Tonggak bersejarah itu kemudian diabadikan menjadi momen "HARKONAS", atau Hari Konsumen Nasional, pada setiap 20 April. Tak terasa UUPK kini sudah berusia 26 tahun, lebih dari seperempat abad.
Baca Juga:
Sambut Hari Pelanggan Nasional, Direktur BCA Turun Langsung Layani Nasabah
Lalu pada Harkonas 20 April 2026 ini, isu krusial apa sajakah yang patut disorot? Berikut 10 catatan kritis pada Harkonas 2026.
Pertama, perlunya penguatan regulasi perlindungan konsumen. Penguatan dimaksud adalah mendesaknya amandemen UUPK. Mengingat usianya yang lebih dari seperempat abad itu, maka tidak heran jika substansi UUPK dari sisi sosio ekonomi sudah mengalami out of date, alias usang dan ketinggalan zaman.
Upaya untuk mengamandemen UUPK sejatinya sudah mendekati titik final, bahkan Komisi VI DPR (yang membidangi perdagangan) menargetkan amandemen UUPK rampung dan disahkan pada masa sidang 2025 lalu.
Baca Juga:
Pringati Hari Konsumen Nasional, Gubernur Lampung Dorong Masyarakat Gunakan Produk Dalam Negeri
Namun upaya itu kandas, sebab hingga kini Komisi VI DPR belum juga berhasil menuntaskan amandemen UUPK tersebut alias masih mangkrak.
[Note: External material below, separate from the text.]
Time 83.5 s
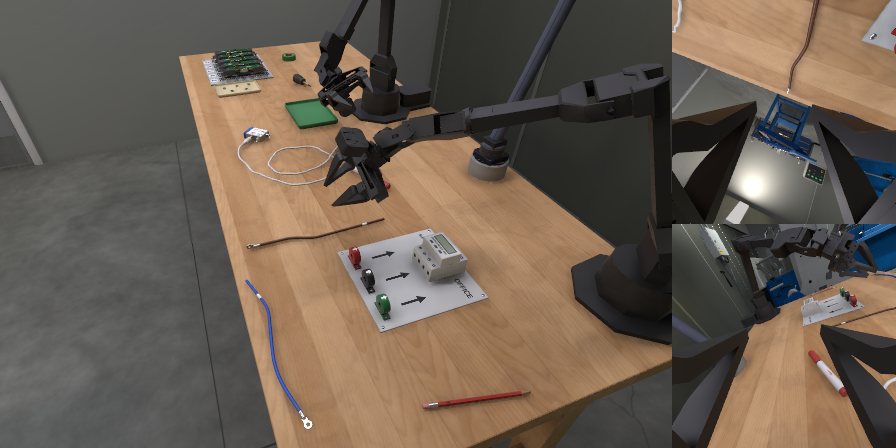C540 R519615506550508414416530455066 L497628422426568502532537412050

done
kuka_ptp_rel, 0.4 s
Kita mendesak DPR agar segera merampungkan amandemen UUPK pada masa sidang 2026.
Sebab makin mendekati 2029, para anggota DPR yang terhormat itu akan ĺebih asyik pada isu isu politik (pemilu 2029).
Kedua, konsistensi implementasi UUPK. Kendati sudah berusia 26 tahun, substansi UUPK belum cukup intens untuk melindungi konsumen Atau diterapkan dalam berbagai kasus pelanggaran/ sengketa perlindungan konsumen.
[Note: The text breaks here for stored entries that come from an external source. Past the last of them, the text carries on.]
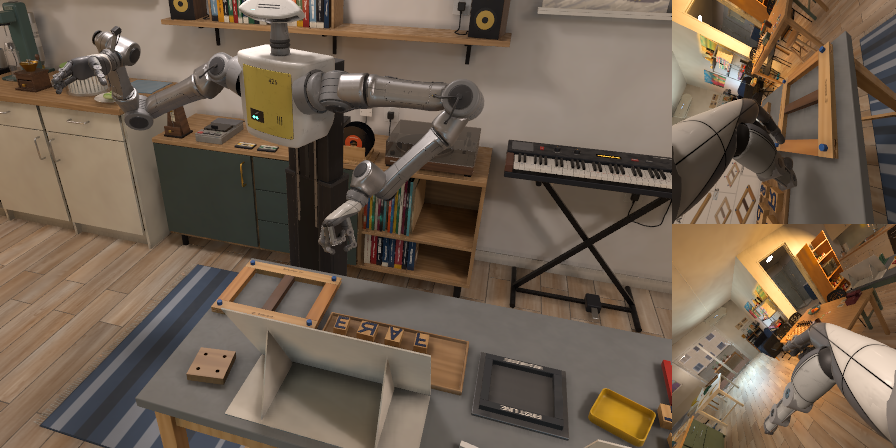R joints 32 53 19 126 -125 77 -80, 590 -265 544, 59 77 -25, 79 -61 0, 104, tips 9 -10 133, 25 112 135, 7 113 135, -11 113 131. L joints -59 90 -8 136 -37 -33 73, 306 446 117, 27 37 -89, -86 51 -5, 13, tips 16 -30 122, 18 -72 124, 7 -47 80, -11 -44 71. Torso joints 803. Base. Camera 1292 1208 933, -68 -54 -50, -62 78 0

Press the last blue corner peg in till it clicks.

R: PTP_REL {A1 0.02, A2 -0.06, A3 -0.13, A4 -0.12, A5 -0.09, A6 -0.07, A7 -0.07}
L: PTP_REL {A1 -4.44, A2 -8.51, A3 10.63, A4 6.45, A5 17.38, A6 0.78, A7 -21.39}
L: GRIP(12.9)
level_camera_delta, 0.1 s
Para penegak hukum lebih sering merujuk pada UU sektoral, yang kadang justru berseberangan dengan spirit UUPK. Akibatnya marak berbagai pelanggaran hak konsumen, baik yang sifatnya perdata dan atau pidana, di sektor produk barang dan jasa.
Ketiga, mendesaknya perluasan regulasi perlindungan konsumen. Regulasi perlindungan konsumen sejatinya cukup meluas, tersebar dalam berbagai UU sektoral. Contohnya UU tentang Kesehatan dan Peraturan Pemerintah (PP) tentang Kesehatan. Kedua regulasi ini sangat kuat aspek perlindungan konsumennya.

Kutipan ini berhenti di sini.